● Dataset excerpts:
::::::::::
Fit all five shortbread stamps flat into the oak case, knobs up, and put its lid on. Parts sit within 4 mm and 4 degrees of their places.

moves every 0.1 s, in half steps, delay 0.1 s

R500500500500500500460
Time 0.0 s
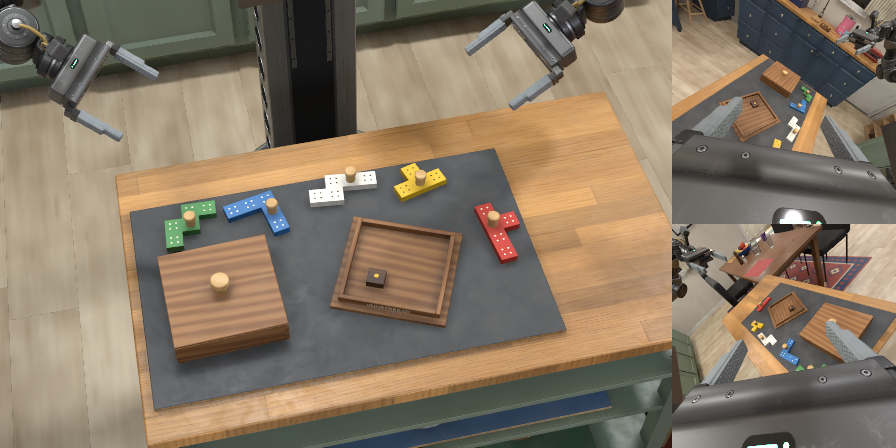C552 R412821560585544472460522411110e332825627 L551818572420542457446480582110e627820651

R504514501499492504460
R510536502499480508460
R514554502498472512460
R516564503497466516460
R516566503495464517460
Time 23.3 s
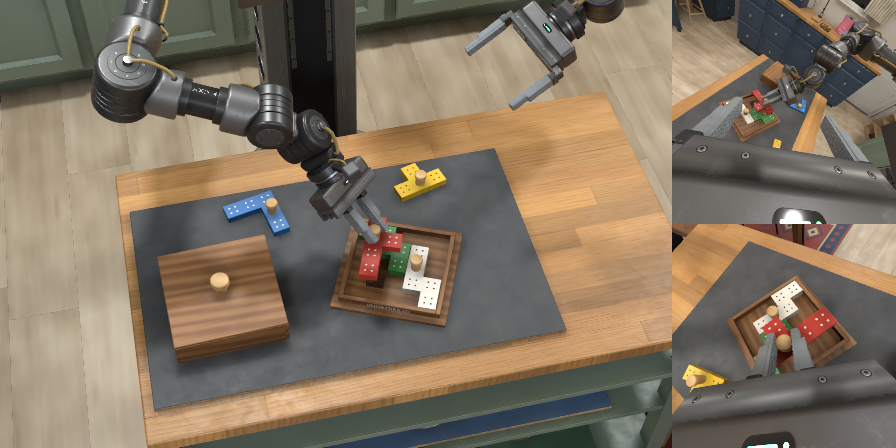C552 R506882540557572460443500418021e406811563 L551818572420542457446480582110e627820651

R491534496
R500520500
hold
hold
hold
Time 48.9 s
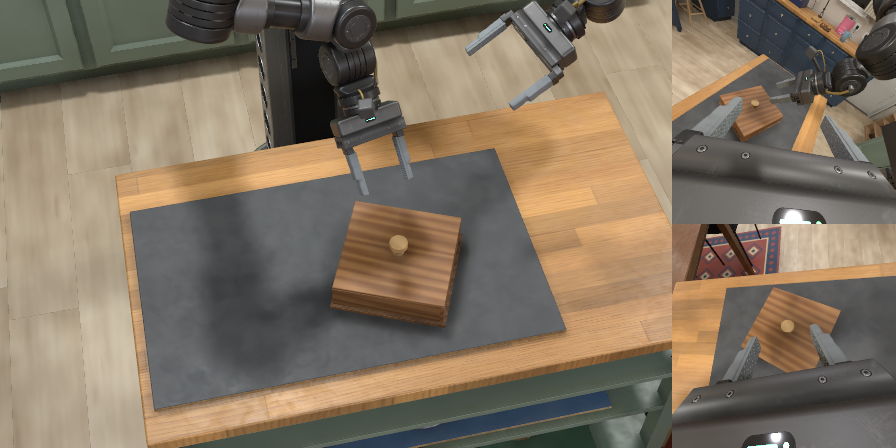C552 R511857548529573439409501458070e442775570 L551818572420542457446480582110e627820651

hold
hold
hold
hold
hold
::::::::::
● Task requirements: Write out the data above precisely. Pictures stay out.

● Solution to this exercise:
Fit all five shortbread stamps flat into the oak case, knobs up, and put its lid on. Parts sit within 4 mm and 4 degrees of their places.

moves every 0.1 s, in half steps, delay 0.1 s

R500500500500500500460
Time 0.0 s
C552 R412821560585544472460522411110e332825627 L551818572420542457446480582110e627820651

R504514501499492504460
R510536502499480508460
R514554502498472512460
R516564503497466516460
R516566503495464517460
Time 23.3 s
C552 R506882540557572460443500418021e406811563 L551818572420542457446480582110e627820651

R491534496
R500520500
hold
hold
hold
Time 48.9 s
C552 R511857548529573439409501458070e442775570 L551818572420542457446480582110e627820651

hold
hold
hold
hold
hold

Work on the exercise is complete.